४ जून, २००५

Number 1.

From the Daily News:
For the first time since WKTU (103.5 FM) started doing top-103 countdowns for each decade, Gloria Gaynor's "I Will Survive" is not No.1 for the '70s.

This shocking news came out when 'KTU did its latest countdown and the Bee Gees' "Stayin' Alive" bumped Gloria to No.2.

Prince's "1999" was No.1 for the '80s, while Madonna's "Vogue" was No.1 for the '90s.

So dance music ruled for thirty years? If you'd have told me in 1976 that was going to happen, I would have broken down and cried!

It seems to me they didn't even get the best Prince song from the '80s, but I think what happens with these things is that something becomes iconic, so that it's not the song so much anymore but everything it's come to symbolize. Like for example, the way life is just a party and you wouldn't even care if it was Judgment Day, people were running everywhere, and, of course, the sky was all purple. Somehow that sums up how, looking back, you feel about the 80s.

So what are we to make of "Stayin' Alive" upsetting "I Will Survive"? Our idea of the 70s, up until recently, entailed a woman summoning up her inner powers, and now the decade feels more like a man just struggling to get by. As with "1999," we've got destruction all around -- "Feel the city breakin' and ev'rybody shakin'" -- and the singer's way to deal with it is to party: "Got the wings of heaven on my shoes/I'm a dancin' man and I just can't lose."

And actually, "Vogue" tells the same story. There's "heartache" and "the pain of life" "everywhere," and the solution: "It's called a dance floor."

So there's your formula for popular music: acknowledge that the pain of the real world and present dancing -- to this very song -- as the solution. People love that.

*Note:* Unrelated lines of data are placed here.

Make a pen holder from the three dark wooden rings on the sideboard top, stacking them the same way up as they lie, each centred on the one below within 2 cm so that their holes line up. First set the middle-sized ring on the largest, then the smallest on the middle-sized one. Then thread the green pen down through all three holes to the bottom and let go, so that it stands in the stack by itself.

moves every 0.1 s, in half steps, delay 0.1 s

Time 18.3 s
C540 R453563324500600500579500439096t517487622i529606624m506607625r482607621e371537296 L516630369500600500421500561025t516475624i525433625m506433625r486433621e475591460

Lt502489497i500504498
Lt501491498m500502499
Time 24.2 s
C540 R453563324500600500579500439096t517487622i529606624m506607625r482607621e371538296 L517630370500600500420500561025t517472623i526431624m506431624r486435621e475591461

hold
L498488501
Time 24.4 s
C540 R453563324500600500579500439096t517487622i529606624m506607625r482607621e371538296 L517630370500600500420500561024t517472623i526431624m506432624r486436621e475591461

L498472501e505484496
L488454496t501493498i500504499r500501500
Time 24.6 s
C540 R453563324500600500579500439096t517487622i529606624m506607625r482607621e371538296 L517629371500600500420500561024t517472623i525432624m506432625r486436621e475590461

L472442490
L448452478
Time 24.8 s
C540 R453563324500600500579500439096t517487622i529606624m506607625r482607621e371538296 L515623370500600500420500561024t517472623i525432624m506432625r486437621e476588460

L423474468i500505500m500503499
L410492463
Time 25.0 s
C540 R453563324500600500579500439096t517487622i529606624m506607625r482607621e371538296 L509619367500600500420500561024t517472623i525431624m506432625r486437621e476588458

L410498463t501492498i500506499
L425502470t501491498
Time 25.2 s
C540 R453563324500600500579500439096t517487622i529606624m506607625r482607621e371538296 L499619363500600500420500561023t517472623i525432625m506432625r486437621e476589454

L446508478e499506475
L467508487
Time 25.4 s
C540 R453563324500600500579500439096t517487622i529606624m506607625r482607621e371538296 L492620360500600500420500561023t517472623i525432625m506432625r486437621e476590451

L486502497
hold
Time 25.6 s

UPDATE: Looking at the WKTU website now, I can see the lists were specifically of dance songs. The Daily News didn't specify that, but I guess if you're in NY you know the station's format. Side note: I can remember listening to top 100 lists on a NY station in the mid-70s. Number 1 was always "In the Still of the Night."

५ टिप्पण्या:

docweasel म्हणाले...

Uh, who is doing the voting? And what format is that radio station? I would guess dance music. You can get as many different "rankings" as people have opinions, I don't put much stock in them. Recently Virgin UK listeners voted Oasis' "Wonderwall" the top song of all time, above #2 Bohemian Rhapsody and #3 Stairway to Heaven, at which point I pretty much dismissed the entire list -half the tunes and bands (Keane?? had 2, the only Elvis Costello song on the list was "Oliver's Army"??) I'd never heard of before and some sounded like they were recorded in someone's garage. Those lists are like opinions and elbows (to be polite), everyone's got one and they are pretty much worthless.

Ann Althouse म्हणाले...

While the lists are worthless as an answer to the question what was the best song, it's some kind of answer about pop culture, about how someone thinks about the past. Those UK surveys never make any sense to me, and the votes are skewed by having a limited list to choose from.

But now that you mention it, I checked the KTU website and can see these were specifically dance music lists, so I've got to do an update! Still, I can find better Prince songs on this very list.

JohnF म्हणाले...

As a New Yorker, who has had the misfortune of listening to KTU (as well as all other crappy radio stations here in NYC), KTUs format appears very simple: crappy, sentimental dance music that secretaries and homemakers in their late 30s to early 50s listen to.

Sorry to generalize, but that is its target demographic: downmarket women of middling education, and even more middling cultural experience.

But then all radio stations target similarly narrow demographics. This goes a long way to explaining why I would rather drill holes in my head with a dull butter knife than listen to the radio.

Radio has become an abhorrent mix of demography and marketing.

Ann Althouse म्हणाले...

Dick: You have no idea how much of a Prince fan I was in the 1980s.

Ann Althouse म्हणाले...

John: You need to get satellite radio. With the commercials eliminated and hundreds of channels, the market forces produce an entirely different effect. XM radio streams on-line, so you don't need a dish or a car or anything.